A Duckling Named Gilbert

The universe is full of magical things that connect us across time.  Like tiny stars, they sparkle bright.  When I look up into the heavens on clear November nights, I realize that their story is part of mine.  It was on just such a night recently that I was carried back to a spring day in 1995 when Kit and I lived at Breakfast Creek.  Rain was falling on the roof of the chicken house behind the barn—a cozy world lit by two heat lamps that provided a sense of security and warmth for the spring flock of ducklings and goslings I’d purchased a month earlier from the Cackle Hatchery in Lebanon, Missouri.  All but one, that is.  So begins the story of a duckling named Gilbert.

Gilbert M. Grosvenor, President of the National Geographic Society at the time, stayed with Kit and me at the Creek while giving a talk at the University of Missouri.  While walking down by our pond, he spotted a couple of abandoned eggs in the pasture grass and asked if my flock had ever built nests and successfully hatched their own eggs.  “Never has happened,” I noted.  “They were all from a hatchery and mailed to me when they were a day old.   I raise them in my chicken house until they grew their feathers.  I had to teach them to swim before introducing them to the pond.”

After the visit, Gil sent me a portable incubator as a gift.  Before long, I gathered a handful of duck eggs from the pasture, brought the incubator into our sunroom, marked one side of each egg with an X as instructed, closed the lid, and turned their “nest” on.  As it began rotating gently from side to side, warming the egg evenly, I walked out of the room and patiently waited.  Gilbert arrived on the scene 28 days later.

I was working at my desk in the library next to the sunroom when one of the eggs cracked and a tiny duckling let out its first “PEEP!” I immediately ran toward the sound, opened the lid of the incubator, and found a tiny duckling staring into my face. “Gilbert!” I cried as I pulled him from the incubator that had been his protective shell for almost a month. Like all babies, Gilbert emerged wet and wrinkled, unable to hold his neck upright or stand without wobbling. When our eyes locked, he all but cried “Mom!”

The imprinting was instantaneous and complete.  My first mission was to find a place for him to grow over the next five to six weeks.  The house and barn were cat territory where he would literally be a sitting duck.  That left the chicken house already populated by a dozen ducklings still several weeks from graduating to life on our pond. By adding two bales of straw set at right angles in a windowed corner of the chicken house, I solved the shared space problem.  Gilbert had his own cozy area with water, a grain self-feeder, and a heat lamp.  The paddling of larger ducklings had the larger space for their feeders and an enamel tub in which they were learning to swim.

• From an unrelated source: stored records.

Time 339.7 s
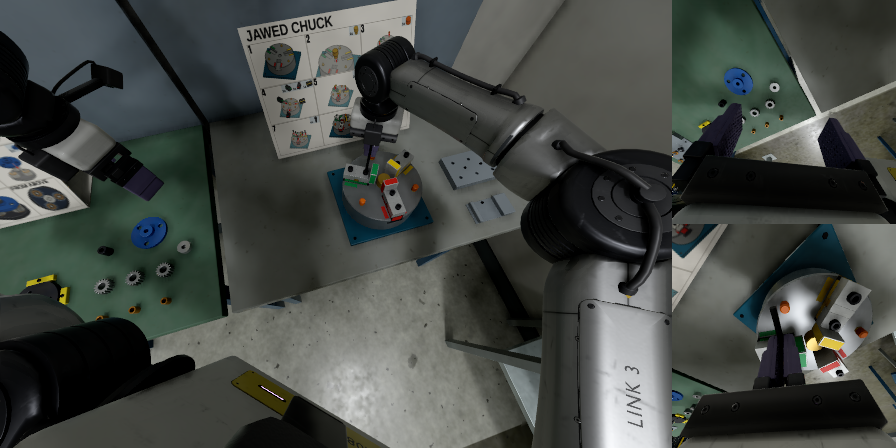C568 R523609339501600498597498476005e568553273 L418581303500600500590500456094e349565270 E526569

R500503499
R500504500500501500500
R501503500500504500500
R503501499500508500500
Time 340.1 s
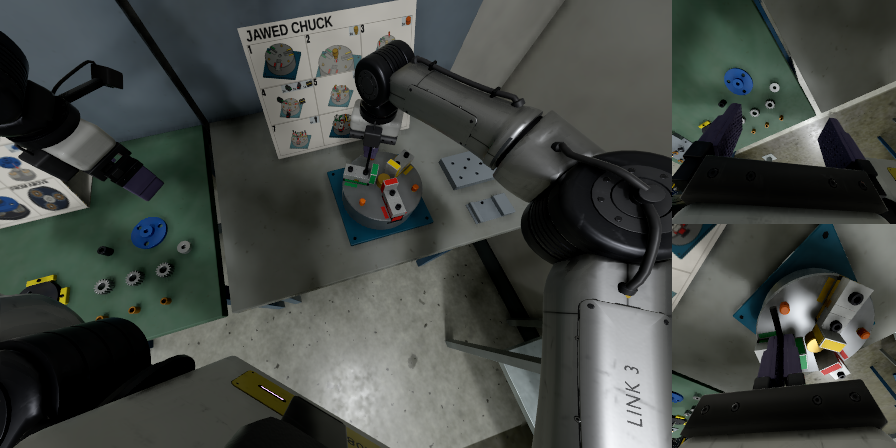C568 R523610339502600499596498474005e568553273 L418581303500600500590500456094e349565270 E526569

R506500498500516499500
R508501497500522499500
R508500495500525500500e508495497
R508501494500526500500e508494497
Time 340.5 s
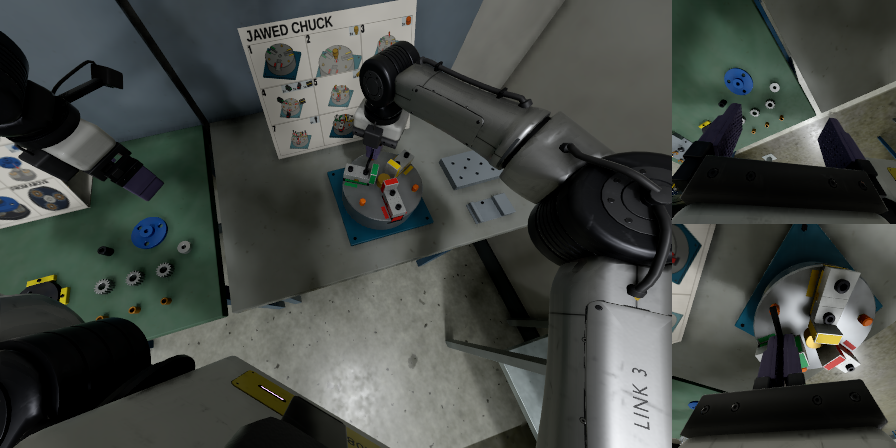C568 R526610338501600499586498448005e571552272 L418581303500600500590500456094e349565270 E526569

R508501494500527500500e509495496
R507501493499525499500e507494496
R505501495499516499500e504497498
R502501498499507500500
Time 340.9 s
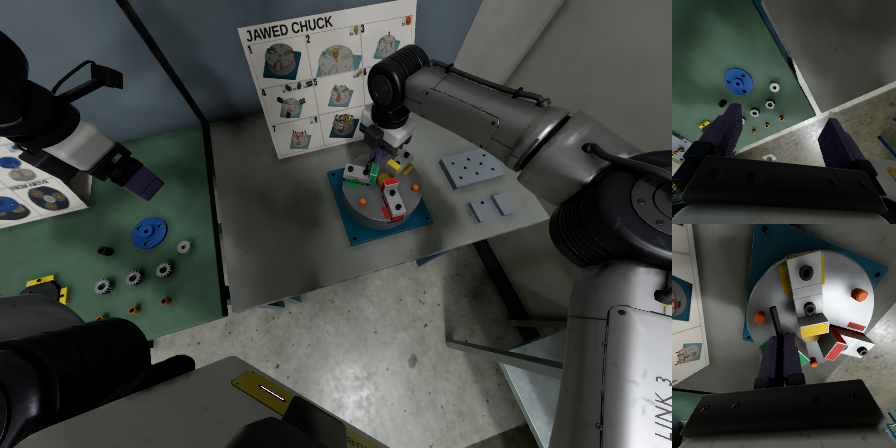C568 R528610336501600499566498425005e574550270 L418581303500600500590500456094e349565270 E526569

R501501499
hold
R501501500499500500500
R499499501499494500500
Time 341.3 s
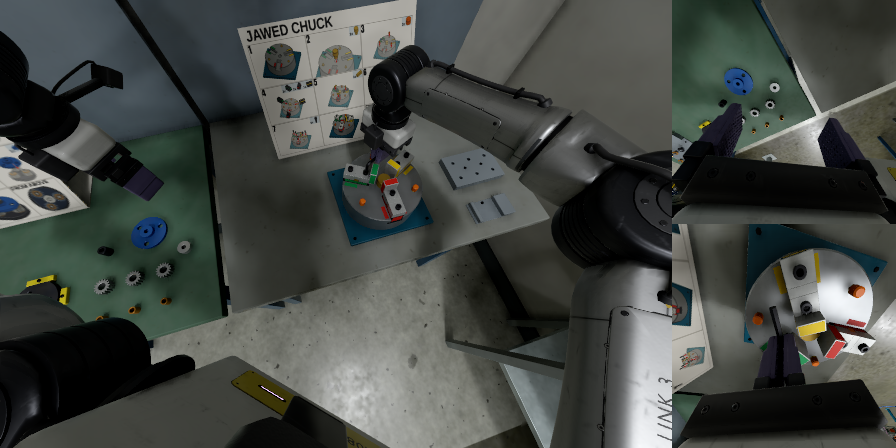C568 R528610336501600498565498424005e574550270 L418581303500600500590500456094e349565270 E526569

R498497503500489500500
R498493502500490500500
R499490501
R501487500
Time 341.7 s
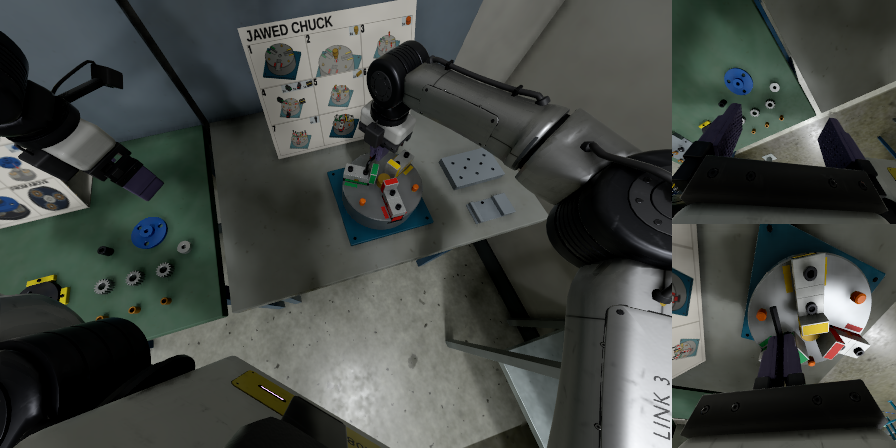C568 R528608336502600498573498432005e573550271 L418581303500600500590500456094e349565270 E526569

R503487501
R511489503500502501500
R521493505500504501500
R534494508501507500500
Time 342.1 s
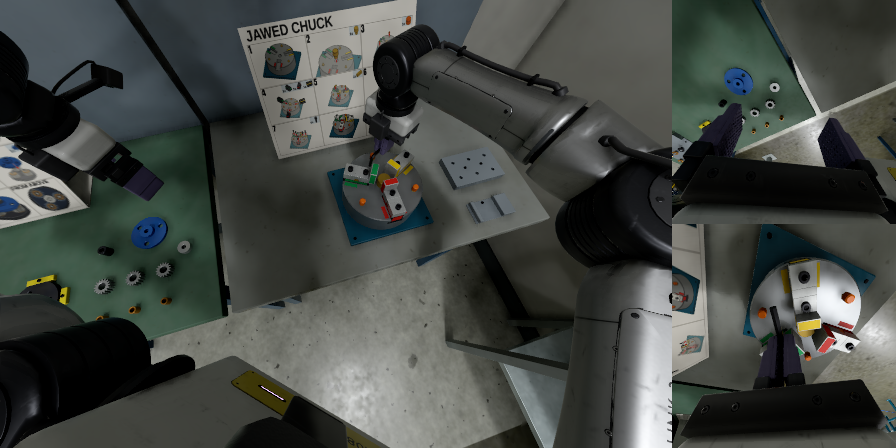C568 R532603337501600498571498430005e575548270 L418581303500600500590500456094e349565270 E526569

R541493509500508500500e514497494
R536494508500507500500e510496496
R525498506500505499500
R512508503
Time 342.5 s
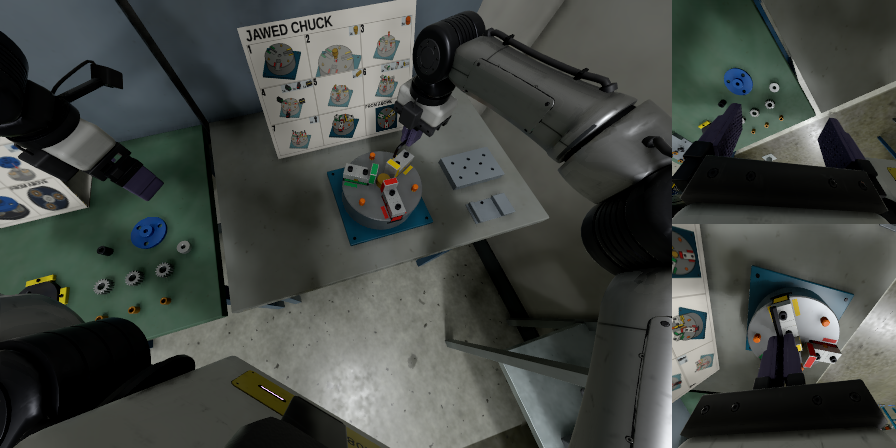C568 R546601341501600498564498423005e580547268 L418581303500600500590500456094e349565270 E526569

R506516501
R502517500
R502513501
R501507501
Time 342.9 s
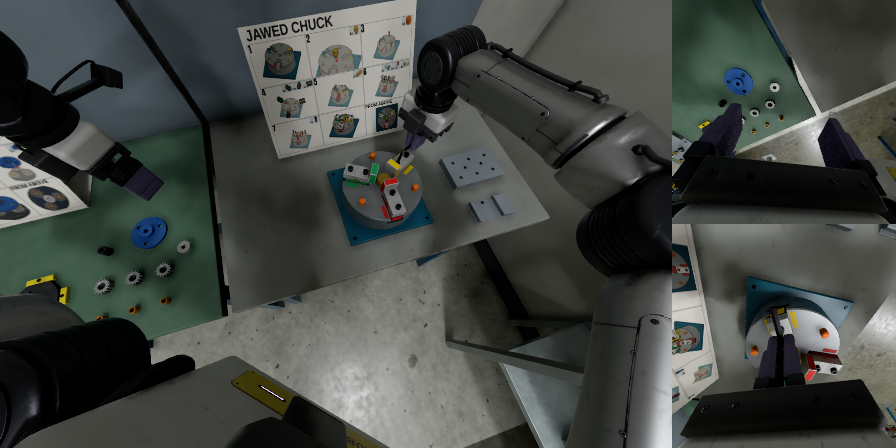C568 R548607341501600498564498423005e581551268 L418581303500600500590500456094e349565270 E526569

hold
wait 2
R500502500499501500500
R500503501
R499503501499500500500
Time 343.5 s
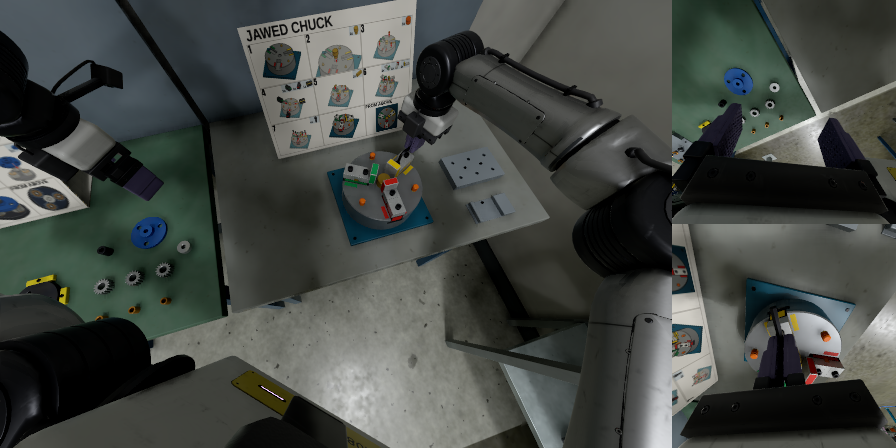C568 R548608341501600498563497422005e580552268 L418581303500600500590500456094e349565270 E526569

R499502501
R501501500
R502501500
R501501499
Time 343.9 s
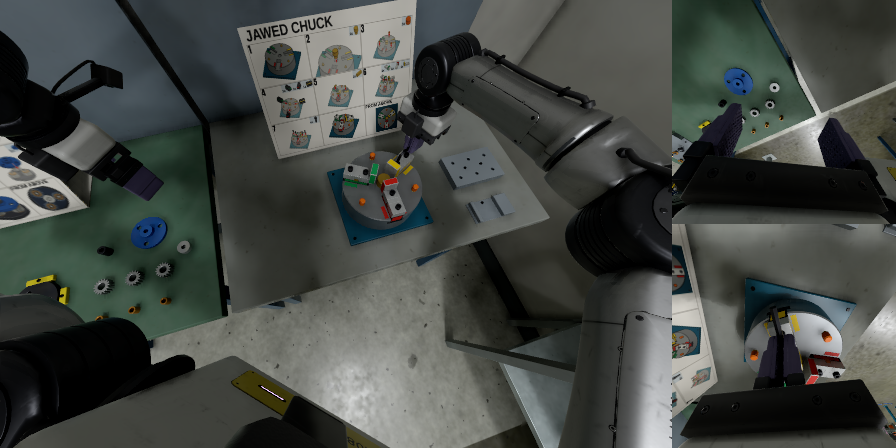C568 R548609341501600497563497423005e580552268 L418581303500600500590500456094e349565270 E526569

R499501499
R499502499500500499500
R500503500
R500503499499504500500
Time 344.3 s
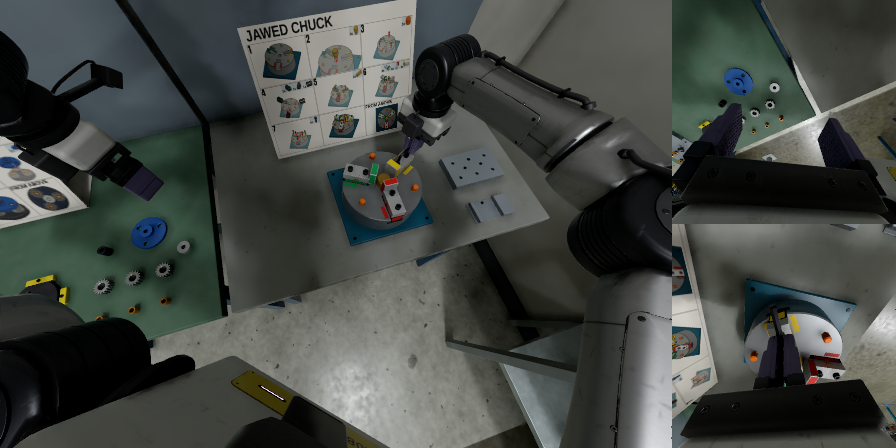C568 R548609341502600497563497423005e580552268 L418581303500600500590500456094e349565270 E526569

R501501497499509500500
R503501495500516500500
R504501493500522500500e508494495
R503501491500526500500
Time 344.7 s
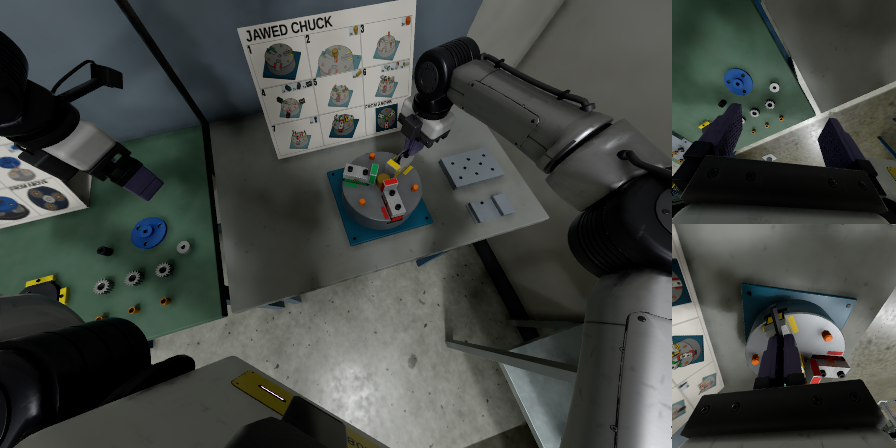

A routine quickly evolved.  Each morning, I distributed golden straw around the floor of the chicken house and filled the duck feeders with Meat Builder and fresh water. Gilbert would sit atop the straw bales happy as a duck in a mud puddle while watching me completed my chores. So that Gilbert would not be lonely the first week in his new environment, I put a rubber duckie and a Beanie Baby duck toy under his heat lamp.  After a week, I moved the straw bales a foot apart and added a chicken wire window so he could observe the activities of the older ducks. 

Gilbert’s progress was phenomenal.  From day one, he was stroked, held and talked to. When I visited him in the chicken house, he loved pecking at my shiny gold wedding ring.  During the day, Gilbert followed me everywhere, slurping pond muck with gusto and nibbling tender grass and wild violets.  If I took a step, he took a step.  We made a curious pair, my little charge and I, marching in matched step unison on our explorations of his new world.  While sitting together on the grass, I explained the meaning of to get one’s ducks in a row, and the terms lame duck and sitting duck. 

I also taught him the geography of his origins. “You are a Rouen duck, Gilbert—a mallard variety named after a famous city in France.  But if you go to Rouen, beware!  Canard et petit pois (duck and peas) are staple fare in French country kitchens.  When you are fully grown, I will teach you to weed my vegetable garden and take you swimming in the pond when it’s time for you to join the rest of the flock. 

A bit frightened but excited by thoughts of such grand adventures, Gilbert asked, “Will I ever learn to fly like the wild ducks and geese?”

“In time, I promised him, “you will take to the sky…like a duck to water.” But, dear reader, that is another story for another day.